Bradykinin-induced burst of prostaglandin formation in osteoblasts is mediated via B2 bradykinin receptors

Abstract

The receptor subtype mediating the bradykinin (Bk)-induced burst of prostaglandin formation in osteoblasts has been studied. Bk, but not des-Arg⁹-Bk, induced the formation of prostaglandin E₂ and prostacyclin in neonatal mouse calvarial bones incubated for 30 minutes. Bk-induced prostaglandin synthesis in neonatal mouse calvarial bones was significantly inhibited by the B2 Bk receptor antagonist D-Arg⁰[Hyp³, Thi^5,8, D-Phe']-Bk. The B2 Bk receptor agonists Bk and Lys-Bk, but not the B1 Bk receptor agonist des-Arg⁹-Bk, caused a rapid burst (5 minutes) of prostaglandin E² and prostacyclin formation in isolated osteoblast-like cells from neonatal mouse calvarial bones and in the murine osteoblastic cell lineage MC3T3-E1. When comparing the relative potency of different kinin analogs on their stimulatory effect on prostaglandin formation in isolated osteoblast-like cells and in MC3T3-E1 cells, we found that Bk = Lys-Bk > Met-lys-Bk >>> Des-Arg⁹-Bk. Bk-induced prostaglandin synthesis in isolated osteoblast-like cells and in MC3T3-E1 cells was inhibited by D-Arg⁰[Hyp³, Thi^5,8, D-Phe⁷]-Bk, whereas the B1 Bk receptor antagonist des-Arg⁹-Leu⁸-Bk had no effect. Total binding of ³H-Bk (3–20 nM; 4°C) to whole MC3T3-E1 cells reached a maximum after 4–5 h.
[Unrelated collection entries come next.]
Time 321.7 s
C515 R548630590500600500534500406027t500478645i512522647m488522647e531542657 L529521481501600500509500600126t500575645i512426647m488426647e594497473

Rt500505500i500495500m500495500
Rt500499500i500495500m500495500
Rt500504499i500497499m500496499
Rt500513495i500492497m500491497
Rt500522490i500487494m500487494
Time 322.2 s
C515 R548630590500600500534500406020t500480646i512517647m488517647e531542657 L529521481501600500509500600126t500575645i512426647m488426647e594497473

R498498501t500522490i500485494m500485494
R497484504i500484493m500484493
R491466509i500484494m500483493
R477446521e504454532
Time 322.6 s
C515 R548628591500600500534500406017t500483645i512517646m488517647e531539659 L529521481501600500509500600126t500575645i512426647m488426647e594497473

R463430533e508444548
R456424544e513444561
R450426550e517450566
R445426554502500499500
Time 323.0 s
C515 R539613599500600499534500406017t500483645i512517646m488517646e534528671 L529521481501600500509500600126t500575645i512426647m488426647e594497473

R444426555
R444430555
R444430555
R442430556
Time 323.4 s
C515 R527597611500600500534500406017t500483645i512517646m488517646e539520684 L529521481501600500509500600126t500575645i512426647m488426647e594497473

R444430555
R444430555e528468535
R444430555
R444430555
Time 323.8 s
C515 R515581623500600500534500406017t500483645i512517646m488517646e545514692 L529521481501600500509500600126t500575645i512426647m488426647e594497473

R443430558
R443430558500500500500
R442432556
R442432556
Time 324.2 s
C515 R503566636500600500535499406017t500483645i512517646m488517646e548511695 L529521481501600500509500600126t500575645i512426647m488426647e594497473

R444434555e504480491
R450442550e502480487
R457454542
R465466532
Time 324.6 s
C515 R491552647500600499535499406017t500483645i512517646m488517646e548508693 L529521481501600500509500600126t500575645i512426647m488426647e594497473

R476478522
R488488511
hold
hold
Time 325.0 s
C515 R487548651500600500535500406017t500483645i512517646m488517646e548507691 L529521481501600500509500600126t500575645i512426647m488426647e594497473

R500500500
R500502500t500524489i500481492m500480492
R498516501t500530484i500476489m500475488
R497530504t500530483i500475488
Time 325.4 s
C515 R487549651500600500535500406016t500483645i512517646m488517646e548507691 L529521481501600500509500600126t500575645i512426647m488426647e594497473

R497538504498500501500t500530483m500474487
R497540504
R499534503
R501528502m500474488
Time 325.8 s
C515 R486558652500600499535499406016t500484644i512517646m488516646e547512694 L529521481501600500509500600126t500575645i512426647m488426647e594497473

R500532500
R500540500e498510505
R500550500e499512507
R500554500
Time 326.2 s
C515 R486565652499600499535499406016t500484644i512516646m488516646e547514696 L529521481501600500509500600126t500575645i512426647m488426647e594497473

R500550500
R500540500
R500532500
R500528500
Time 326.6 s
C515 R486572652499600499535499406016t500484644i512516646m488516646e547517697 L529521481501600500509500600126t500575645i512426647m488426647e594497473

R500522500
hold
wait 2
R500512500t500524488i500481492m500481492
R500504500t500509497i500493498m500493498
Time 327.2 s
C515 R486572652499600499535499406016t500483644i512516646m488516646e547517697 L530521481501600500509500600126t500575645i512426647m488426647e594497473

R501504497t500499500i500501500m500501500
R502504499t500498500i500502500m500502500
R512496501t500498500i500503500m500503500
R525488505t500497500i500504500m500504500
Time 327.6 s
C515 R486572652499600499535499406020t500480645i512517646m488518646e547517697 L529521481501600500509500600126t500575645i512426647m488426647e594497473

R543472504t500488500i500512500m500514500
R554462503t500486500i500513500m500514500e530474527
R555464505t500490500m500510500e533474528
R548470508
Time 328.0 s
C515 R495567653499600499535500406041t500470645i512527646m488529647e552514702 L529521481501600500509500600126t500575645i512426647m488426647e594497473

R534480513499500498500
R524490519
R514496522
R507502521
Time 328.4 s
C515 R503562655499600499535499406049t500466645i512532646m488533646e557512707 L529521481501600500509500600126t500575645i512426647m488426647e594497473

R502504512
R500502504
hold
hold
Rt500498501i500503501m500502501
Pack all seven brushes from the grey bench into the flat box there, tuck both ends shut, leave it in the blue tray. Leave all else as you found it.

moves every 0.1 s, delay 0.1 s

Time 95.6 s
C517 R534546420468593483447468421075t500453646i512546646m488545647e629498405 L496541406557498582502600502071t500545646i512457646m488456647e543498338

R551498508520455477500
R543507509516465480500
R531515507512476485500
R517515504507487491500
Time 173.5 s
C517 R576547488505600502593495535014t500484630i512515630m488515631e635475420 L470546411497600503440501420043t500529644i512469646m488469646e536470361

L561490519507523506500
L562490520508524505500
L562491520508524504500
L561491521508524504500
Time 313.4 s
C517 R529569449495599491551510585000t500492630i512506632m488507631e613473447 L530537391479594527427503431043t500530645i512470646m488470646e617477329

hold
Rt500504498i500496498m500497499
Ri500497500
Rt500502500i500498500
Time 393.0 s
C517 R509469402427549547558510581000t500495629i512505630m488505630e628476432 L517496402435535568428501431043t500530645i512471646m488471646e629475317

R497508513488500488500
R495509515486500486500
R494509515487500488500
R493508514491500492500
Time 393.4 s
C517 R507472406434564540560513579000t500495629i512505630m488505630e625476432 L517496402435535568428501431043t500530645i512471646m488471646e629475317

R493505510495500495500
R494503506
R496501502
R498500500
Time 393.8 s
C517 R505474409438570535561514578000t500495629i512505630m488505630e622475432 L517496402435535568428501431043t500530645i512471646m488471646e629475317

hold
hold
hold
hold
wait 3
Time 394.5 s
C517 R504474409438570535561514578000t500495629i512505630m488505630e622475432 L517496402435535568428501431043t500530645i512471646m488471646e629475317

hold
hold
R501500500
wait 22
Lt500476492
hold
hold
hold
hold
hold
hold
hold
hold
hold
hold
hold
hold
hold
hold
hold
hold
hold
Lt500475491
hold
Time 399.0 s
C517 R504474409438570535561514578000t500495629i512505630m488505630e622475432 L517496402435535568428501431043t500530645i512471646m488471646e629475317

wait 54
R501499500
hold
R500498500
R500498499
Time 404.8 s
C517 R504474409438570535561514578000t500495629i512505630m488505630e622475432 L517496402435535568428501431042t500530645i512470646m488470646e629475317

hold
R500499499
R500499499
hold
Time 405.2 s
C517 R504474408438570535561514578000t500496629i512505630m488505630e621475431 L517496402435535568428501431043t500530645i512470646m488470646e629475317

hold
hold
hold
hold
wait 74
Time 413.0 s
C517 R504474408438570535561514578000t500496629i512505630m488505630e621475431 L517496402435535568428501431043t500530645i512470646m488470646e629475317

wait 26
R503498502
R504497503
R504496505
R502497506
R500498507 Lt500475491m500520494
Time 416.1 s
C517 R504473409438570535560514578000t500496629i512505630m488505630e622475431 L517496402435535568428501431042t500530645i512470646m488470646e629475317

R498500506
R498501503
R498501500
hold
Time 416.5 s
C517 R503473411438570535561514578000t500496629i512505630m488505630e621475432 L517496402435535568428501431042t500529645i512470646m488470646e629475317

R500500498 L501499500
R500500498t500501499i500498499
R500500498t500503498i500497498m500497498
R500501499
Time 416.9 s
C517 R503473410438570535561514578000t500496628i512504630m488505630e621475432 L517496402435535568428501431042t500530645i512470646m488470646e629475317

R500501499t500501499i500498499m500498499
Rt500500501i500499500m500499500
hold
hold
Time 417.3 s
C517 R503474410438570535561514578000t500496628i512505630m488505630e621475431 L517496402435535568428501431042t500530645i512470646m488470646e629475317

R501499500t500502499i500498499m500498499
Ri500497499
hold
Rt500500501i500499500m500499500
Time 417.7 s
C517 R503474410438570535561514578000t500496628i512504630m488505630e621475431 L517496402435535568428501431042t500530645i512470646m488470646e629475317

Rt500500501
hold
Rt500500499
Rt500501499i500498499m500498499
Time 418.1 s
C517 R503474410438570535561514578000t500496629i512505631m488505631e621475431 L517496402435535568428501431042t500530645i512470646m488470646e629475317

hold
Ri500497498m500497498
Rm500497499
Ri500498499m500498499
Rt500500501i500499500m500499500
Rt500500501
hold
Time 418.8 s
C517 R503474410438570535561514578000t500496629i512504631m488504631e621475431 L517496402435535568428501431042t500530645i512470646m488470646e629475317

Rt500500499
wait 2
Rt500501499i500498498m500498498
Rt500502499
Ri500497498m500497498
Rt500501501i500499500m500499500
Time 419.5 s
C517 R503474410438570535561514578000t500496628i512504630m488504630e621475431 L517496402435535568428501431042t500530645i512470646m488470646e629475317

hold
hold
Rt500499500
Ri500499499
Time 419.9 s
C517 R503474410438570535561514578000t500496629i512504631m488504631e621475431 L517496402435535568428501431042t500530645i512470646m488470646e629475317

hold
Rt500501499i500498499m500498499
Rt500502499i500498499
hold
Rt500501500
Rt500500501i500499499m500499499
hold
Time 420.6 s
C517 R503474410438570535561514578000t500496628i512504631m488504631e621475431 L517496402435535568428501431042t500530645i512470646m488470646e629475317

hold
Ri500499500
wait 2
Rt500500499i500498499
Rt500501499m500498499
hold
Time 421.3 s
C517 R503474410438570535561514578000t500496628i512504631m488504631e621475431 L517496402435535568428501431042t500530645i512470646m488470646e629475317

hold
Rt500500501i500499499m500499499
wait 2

An excess of nonradioactive Bk (1 μM) reduced cell-associated radioactivity by 20–30%. The B2 Bk receptor agonist Bk and the B2 Bk receptor antagonist D-Arg⁰[Hyp³, Thi^5,8, D-Phe⁷]-Bk were able to reduce specific binding, but the B1 Bk receptor agonist des-Arg⁹-Bk was unable to reduce the specific binding of ³H-Bk to whole MC3T3-E1 cells. These findings indicate the presence of B2 Bk receptors on osteoblasts coupled to enhanced prostaglandin synthesis.